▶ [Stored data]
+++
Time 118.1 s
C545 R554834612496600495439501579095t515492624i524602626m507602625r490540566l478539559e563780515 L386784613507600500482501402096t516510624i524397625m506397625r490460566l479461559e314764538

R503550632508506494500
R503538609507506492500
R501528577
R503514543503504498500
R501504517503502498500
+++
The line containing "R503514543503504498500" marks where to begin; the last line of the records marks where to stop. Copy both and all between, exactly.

R503514543503504498500
R501504517503502498500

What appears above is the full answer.